Queries located here

The three datasets consist of:

allalbums_newmeta2.csv - All recordings by the bands The Beatles & The Rolling Stones.

bs_covers.csv - All cover versions (re-recordings) of original material from both bands.

work_cover.csv - A lookup of the workids representing the original songs from each band.


In [132]:
# Import data and modules. References to Plotly may be ignored for now, though the library offers far nicer 
# visualizations over basic Pandas and Matplotlib.

%matplotlib inline
import pandas as pd
import numpy as np
import seaborn as sns
import matplotlib.pyplot as plt

from sklearn import metrics
from sklearn.linear_model import LinearRegression
from sklearn.cross_validation import train_test_split
from sklearn.feature_extraction.text import CountVectorizer, TfidfVectorizer
from sklearn.naive_bayes import MultinomialNB
from sklearn.linear_model import LogisticRegression
from sklearn.feature_extraction.text import CountVectorizer, TfidfVectorizer

from textblob import TextBlob, Word
from nltk.stem.snowball import SnowballStemmer


import plotly.plotly as py
import plotly.tools as tls
tls.embed('https://plot.ly/~cufflinks/8')
import cufflinks as cf

py.sign_in('maxrose', '••••••••••')

cf.set_config_file(offline=True, world_readable=False, theme='ggplot')

plt.rcParams['figure.figsize'] = 8, 6

### Frame with all cover versions
covers = pd.read_table('data/bs_covers.csv', encoding= 'utf-8',header=0,delimiter='|')

### Frame with workid and is_cover (written by either Beatles or Stones)
is_cover = pd.read_csv("data/work_cover.csv")

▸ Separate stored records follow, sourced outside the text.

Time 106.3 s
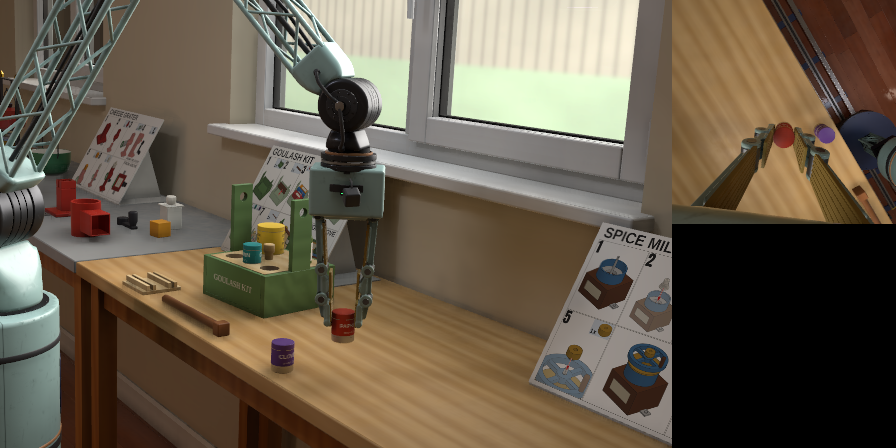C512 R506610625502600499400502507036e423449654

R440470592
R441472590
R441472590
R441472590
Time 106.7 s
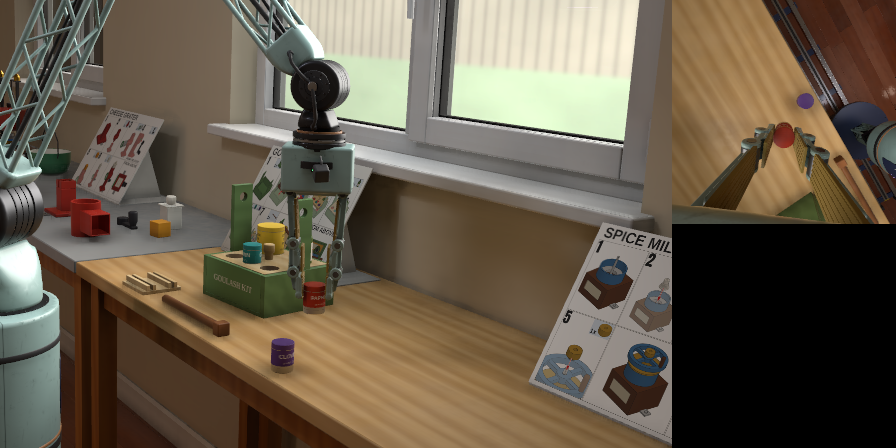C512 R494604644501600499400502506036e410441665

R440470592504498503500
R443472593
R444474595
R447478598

### Frame with source data for all recordings by Beatle and stones
bs = pd.read_table('data/allalbums_newmeta2.csv', encoding= 'utf-8',header=0,delimiter='|')
### fix incorrect releasedates
bs.set_value(bs.releasename.str.contains("Meet The Beatles"), 'releasedate', '1964-01-20')
bs.set_value(bs.releasename.str.contains("Singles Collection: The London Years"), 'releasedate', '1989-08-15')
bs.set_value(bs.releasename.str.contains("The Very Best of the Rolling Stones 1964-1971"), 'releasedate', '2011-01-01')
bs.set_value(bs.releasename.str.contains("Best Of the Beatles"), 'releasedate', '1997-01-01')
bs.set_value(bs.releasename.str.contains("1962 Live Recordings"), 'releasedate', '1988-01-01')
bs.set_value(bs.releasename.str.contains("Rockin' at the Star-Club"), 'releasedate', '1991-01-01')
bs.set_value(bs.releasename.str.contains("Biggest Mistake"), 'releasedate', '2006-01-01')
bs.set_value(bs.releasename.str.contains("Rolled Gold"), 'releasedate', '2007-11-12')
bs.set_value(bs.releasename.str.contains("Rewind"), 'releasedate', '1984-07-01')
bs.set_value(bs.releasename.str.contains("Rewind (1971–1984)"), 'releasedate', '1984-07-01')
bs.set_value(bs.releasename.str.contains("Hot Rocks"), 'releasedate', '1971-01-01')
bs.set_value(bs.releasename.str.contains("Highwire"), 'releasedate', '1991-01-01')
bs.set_value(bs.releasename.str.contains("Sad Sad Sad"), 'releasedate', '1990-01-01')
bs.set_value(bs.releasename.str.contains("Highwire"), 'releasedate', '1991-01-01')
bs.set_value(bs.releasename.str.contains("Perfect Collection"), 'releasedate', '1997-01-01')
bs.set_value(bs.releasename.str.contains("Reeperbahn"), 'releasedate', '1996-01-01')
bs.set_value(bs.releasename.str.contains("The Beatles Best: Super Star Hit Collection"), 'releasedate', '2010-01-01')
bs.set_value(bs.releasename.str.contains("The Best of Beatles"), 'releasedate', '1999-01-01')
bs.set_value(bs.releasename.str.contains("The Beatles Beat"), 'releasedate', '1964-04-01')
bs.set_value(bs.releasename.str.contains("Star-Club In Hamburg"), 'releasedate', '1977-01-01')
### format releasedate as datetime
bs['releasedate'] = pd.to_datetime(pd.Series(bs.releasedate))
#bs.head(4)


Ultimately the year (of the releasedate) is an important feature,I took the time to manually look up and implement code to fix.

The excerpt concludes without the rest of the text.